The early release of Heather Lois Mack, a US citizen who was convicted of helping to kill her mother, Sheila von Wiese Mack, at a luxurious Indonesian resort and stuffing the body into a suitcase six years ago, has left the victim’s family in disbelief.

The siblings of von Wiese Mack said they are “still in disbelief and shock about the horrific and calculated way” the 62-year-old wealthy US socialite died.

The older woman was beaten to death with a fruit bowl during an argument at the five-star St Regis resort in Bali by Mack’s boyfriend Tommy Schaefer. Her body was found in a blood-soaked suitcase in the trunk of a taxi.

Mack, who was almost 19 and pregnant then, and Schaefer, 21, were arrested a day later. She was sentenced to 10 years in jail while Schaefer was given 18 years for murder.

Mack was granted early release from Kerobokan prison on October 29 for good behaviour.

In 2016, Robert Bibbs, a cousin of Schaefer, pleaded guilty in Chicago to helping to plan the killing in exchange for $50,000 that Mack was expected to inherit, and was sentenced in the same year to nine years in prison.

Bill Wiese and Debbi Curran, who are siblings of von Wiese Mack, said they are in shock over Mack’s light sentence.

They assert that the text messages released at Bibbs’ trial “clearly show that she was the mastermind of this ruthless murder”.

“Does this make sense to anyone that the mastermind of Sheila’s ruthless and deliberate murder would receive the lightest sentence of all of them and would be set free prior to the others?” Wiese and Curran said in a statement which was reported by NBC Chicago News.

The siblings believe the “atrocious and premediated murder was really about money”.

“We deeply miss our charismatic and beautiful sister Sheila,” they said. “None of this makes any sense to our family and Sheila’s friends.”

As news of Mack’s release reverberated around the world, the young woman remains in Bali, according to the chief of the Bali immigration office for the Ministry of Law and Human Rights, Amrizal.

Her flight tickets and travel documents are still being processed, but both Mack and her young daughter will be repatriated soon.

Mack gave birth to her daughter, Stella, in prison. The child was with her until she turned two. Subsequently, she gave custody of her daughter to a woman living in Bali who befriended Mack shortly after she was arrested.

Mack’s lawyer had previously said she wanted her daughter, whom she has not seen for 20 months due to coronavirus restrictions, to remain in Bali as she did not want the six-year-old to be “hounded by the [US] media”.

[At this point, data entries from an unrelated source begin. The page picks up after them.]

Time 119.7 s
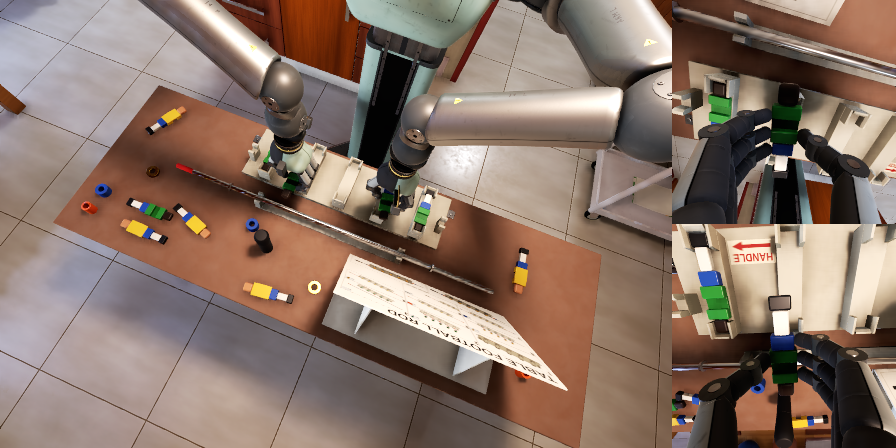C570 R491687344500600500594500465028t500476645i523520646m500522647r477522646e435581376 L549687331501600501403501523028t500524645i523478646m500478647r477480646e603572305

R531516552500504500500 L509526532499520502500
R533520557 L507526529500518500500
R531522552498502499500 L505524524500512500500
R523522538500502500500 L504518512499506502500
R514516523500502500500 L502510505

“I’m scared that if she comes back to the states with me, she will be exposed to what happened,” she told the New York Post in August.

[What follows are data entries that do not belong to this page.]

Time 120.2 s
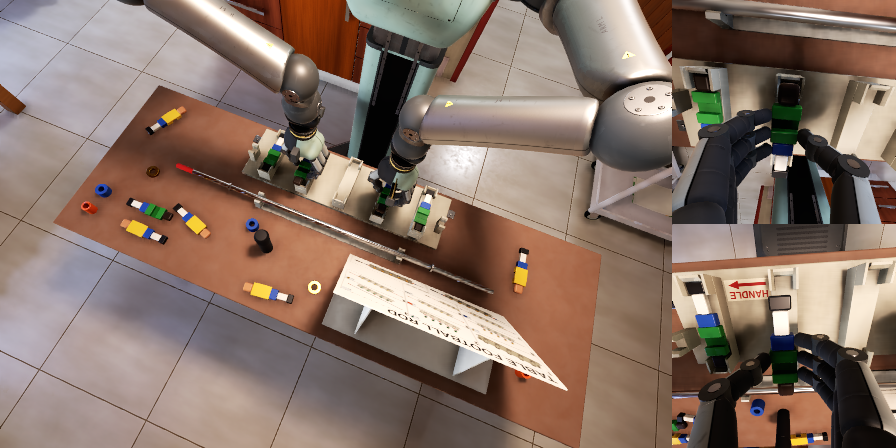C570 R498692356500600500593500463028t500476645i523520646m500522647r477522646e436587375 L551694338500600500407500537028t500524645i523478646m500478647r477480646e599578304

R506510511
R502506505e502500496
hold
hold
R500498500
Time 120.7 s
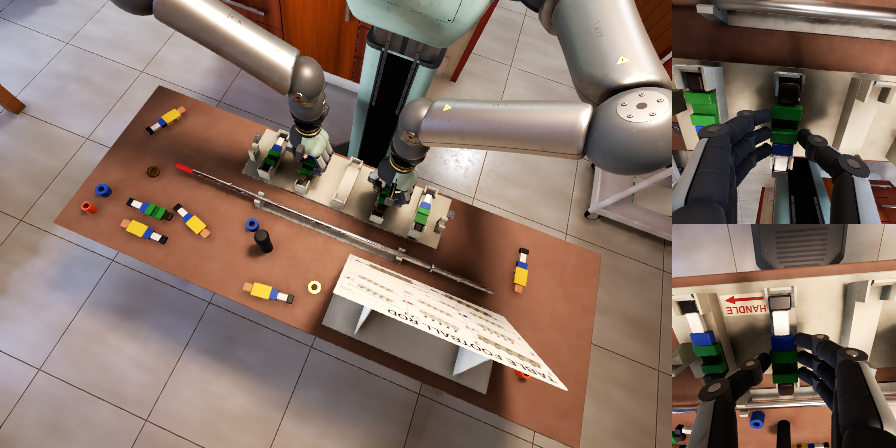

However, Amrizal, who like many Indonesians goes by one name, told AP that Indonesian regulations would not allow that.

“Minors must be accompanied by their mothers when their mothers are deported; there is no policy that allows a mother to leave her underage child here.”

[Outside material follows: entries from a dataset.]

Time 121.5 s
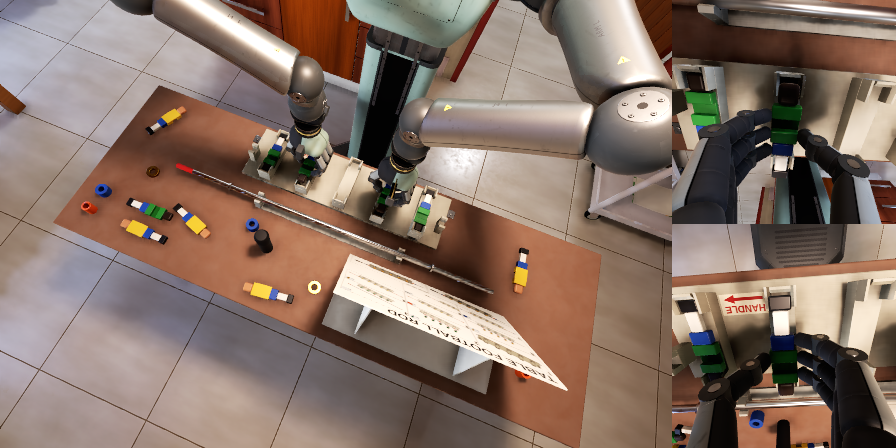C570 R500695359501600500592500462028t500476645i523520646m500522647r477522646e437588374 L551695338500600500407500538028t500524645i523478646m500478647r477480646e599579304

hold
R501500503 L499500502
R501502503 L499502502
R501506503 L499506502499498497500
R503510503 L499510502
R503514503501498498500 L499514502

Although she is now free, it may not be happily-ever-after for Mack and she may come under probe in the US.

The Chicago Tribune reported in 2017 that the Federal Bureau of Investigation (FBI) had filed a search warrant seeking to extract information from Mack’s phone as part of an ongoing investigation into the murder in part “to determine whether additional people may have been aware of and involved in the conspiracy”.